吴起在出走吴国后,深情执萧萧之手说。江山如画。将来有一天,我会将整幅江山交付你手。之后,他将匕首穿透她心,看她的呼吸在自己手中断送。
有些路。走上去。便不再有回头的可能。
楚淮王过世后,吴起匹马单枪前往拜祭,未及等头抬起,已经万箭穿心。在最后一刻,以往情景似断片残简在眼前急速穿流而过,他看到萧萧,平静诉说与人知:来世,我们再做夫妻,我不再做将军。我想带你,游遍天下山山水水。
这位朋友,并非讲故事的行家里手,故事断断续续,追本溯源,有些什么随江水滚滚东逝,这位朋友的签名是,人面不知何处去,桃花依旧笑春风。
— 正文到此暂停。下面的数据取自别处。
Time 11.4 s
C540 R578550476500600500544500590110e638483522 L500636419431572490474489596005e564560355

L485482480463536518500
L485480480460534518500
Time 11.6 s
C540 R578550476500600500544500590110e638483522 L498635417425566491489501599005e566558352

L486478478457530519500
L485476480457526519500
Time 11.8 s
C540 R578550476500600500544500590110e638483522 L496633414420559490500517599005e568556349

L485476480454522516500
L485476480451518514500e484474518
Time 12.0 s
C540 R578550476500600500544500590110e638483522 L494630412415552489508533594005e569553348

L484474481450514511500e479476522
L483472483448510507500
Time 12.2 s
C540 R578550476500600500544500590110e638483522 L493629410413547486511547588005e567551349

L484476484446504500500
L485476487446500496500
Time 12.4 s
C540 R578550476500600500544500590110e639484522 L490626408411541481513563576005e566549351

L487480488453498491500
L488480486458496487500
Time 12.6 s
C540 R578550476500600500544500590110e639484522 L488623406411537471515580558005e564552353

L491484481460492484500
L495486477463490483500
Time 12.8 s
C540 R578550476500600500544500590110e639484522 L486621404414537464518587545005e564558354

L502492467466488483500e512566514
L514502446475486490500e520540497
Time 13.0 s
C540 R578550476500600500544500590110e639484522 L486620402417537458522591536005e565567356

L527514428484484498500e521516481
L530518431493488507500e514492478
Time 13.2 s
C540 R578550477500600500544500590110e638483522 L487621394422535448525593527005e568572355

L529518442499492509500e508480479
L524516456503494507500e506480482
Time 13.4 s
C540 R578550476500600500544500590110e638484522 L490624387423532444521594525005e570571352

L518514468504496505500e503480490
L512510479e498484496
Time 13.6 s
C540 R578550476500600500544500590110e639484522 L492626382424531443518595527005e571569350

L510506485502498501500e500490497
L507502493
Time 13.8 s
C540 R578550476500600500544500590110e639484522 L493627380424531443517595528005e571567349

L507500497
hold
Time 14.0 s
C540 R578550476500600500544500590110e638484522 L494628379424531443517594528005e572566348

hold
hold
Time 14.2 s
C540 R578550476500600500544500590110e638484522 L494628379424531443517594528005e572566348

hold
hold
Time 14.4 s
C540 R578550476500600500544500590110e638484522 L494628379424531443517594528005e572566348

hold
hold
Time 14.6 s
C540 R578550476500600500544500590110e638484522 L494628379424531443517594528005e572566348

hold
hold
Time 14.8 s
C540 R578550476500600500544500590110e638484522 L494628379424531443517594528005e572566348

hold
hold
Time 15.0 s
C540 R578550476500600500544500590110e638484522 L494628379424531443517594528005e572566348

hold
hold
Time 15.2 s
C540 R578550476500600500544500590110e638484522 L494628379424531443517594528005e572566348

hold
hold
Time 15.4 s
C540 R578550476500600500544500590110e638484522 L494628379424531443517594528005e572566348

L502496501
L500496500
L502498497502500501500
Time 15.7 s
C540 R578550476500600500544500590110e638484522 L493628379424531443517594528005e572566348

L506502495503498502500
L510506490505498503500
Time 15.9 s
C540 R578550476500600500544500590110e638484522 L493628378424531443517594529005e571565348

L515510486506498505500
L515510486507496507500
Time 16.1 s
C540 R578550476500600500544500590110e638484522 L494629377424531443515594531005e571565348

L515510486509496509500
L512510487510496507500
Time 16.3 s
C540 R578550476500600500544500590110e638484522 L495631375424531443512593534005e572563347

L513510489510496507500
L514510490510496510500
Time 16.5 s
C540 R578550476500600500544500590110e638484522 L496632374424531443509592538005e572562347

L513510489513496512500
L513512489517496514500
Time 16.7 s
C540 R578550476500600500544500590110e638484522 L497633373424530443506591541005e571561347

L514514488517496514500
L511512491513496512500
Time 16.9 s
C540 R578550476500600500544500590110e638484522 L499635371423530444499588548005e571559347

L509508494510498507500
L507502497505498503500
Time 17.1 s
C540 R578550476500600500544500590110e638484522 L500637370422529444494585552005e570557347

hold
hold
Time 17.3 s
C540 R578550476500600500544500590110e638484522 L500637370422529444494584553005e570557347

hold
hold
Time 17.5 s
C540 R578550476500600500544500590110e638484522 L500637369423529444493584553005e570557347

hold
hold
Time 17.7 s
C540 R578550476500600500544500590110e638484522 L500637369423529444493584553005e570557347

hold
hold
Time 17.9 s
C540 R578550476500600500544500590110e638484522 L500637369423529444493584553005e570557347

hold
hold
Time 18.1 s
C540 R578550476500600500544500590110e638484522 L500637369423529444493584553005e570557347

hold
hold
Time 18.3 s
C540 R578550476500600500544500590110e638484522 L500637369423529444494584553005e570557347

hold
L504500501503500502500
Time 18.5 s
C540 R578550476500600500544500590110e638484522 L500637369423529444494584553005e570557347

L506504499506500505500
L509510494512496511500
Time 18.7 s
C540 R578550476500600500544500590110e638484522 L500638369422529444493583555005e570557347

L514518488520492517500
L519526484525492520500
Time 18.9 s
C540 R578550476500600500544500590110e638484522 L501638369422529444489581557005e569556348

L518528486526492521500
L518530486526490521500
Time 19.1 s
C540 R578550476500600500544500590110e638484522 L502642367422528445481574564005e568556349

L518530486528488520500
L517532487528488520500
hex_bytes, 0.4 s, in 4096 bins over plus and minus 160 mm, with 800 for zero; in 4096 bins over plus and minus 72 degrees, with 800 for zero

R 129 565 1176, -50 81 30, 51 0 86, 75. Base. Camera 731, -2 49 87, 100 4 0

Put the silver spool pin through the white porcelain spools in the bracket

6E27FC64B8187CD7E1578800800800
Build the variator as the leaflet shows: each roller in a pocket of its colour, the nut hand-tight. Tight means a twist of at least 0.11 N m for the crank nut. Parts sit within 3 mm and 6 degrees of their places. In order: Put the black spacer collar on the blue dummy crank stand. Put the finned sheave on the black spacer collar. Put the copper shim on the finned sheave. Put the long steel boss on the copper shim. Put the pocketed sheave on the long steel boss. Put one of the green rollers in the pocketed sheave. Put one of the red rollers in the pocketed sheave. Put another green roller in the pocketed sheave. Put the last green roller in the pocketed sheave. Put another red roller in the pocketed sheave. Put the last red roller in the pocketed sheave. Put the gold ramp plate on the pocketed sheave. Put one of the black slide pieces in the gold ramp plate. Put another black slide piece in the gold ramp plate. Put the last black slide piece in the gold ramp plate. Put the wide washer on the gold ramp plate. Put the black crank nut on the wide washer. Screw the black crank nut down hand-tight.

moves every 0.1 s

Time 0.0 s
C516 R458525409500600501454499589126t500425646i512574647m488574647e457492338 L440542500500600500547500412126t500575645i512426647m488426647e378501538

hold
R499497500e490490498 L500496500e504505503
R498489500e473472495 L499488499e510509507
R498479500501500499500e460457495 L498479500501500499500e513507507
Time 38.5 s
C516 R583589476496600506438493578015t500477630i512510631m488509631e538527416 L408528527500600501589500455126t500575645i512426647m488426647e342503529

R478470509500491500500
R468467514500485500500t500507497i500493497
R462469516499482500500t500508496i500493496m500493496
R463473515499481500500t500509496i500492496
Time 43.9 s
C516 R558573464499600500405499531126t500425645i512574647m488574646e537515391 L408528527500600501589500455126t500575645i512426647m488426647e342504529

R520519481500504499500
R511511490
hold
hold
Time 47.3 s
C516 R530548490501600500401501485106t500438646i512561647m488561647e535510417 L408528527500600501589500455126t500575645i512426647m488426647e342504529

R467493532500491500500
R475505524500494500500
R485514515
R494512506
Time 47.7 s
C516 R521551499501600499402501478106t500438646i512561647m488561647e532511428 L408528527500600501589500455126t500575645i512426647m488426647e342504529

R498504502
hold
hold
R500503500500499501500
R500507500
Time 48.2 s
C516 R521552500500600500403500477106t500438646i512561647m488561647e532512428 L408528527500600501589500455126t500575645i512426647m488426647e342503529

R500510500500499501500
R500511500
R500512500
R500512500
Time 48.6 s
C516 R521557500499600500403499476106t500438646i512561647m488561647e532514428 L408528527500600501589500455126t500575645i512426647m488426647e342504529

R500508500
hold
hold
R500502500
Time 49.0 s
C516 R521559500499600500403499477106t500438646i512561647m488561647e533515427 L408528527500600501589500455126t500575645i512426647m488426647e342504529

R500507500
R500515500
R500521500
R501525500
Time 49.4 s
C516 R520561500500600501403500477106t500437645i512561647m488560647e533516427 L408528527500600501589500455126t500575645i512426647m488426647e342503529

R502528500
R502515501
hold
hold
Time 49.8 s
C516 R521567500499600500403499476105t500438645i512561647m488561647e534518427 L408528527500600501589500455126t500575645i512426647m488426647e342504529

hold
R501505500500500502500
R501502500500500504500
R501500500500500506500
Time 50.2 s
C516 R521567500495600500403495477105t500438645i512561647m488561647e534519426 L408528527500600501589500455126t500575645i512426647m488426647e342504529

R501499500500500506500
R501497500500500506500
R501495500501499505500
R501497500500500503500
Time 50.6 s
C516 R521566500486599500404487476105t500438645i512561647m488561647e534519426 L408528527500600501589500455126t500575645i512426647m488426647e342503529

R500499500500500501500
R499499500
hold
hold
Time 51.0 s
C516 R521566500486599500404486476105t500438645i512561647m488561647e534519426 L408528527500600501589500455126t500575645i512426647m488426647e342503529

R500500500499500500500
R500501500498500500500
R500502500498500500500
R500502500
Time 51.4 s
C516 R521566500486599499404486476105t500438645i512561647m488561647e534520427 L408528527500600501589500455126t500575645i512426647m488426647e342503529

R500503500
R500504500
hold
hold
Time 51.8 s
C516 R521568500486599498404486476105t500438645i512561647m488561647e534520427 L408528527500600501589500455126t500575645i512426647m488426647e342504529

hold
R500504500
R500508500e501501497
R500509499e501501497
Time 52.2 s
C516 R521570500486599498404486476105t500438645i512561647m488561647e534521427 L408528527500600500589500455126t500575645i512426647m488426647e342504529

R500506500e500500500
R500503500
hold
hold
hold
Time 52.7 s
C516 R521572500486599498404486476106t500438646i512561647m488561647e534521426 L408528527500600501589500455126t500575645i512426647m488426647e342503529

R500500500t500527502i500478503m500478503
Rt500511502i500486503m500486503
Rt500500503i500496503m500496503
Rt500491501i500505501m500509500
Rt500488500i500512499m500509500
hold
江山如画,岁月如织。某日我在汴梁夜色下看东京梦华录,一幕幕光影重叠,仿似梦境成真,时光逆转。
谁还在微雨黄昏后与人共读一阙雨霖铃。
“寒蝉凄切,对长亭晚,骤雨初歇。都门帐饮无绪,留恋处、兰舟催发。执手相看泪眼,竟无语凝噎。
念去去、千里烟波,暮霭沉沉楚天阔。 多情自古伤离别。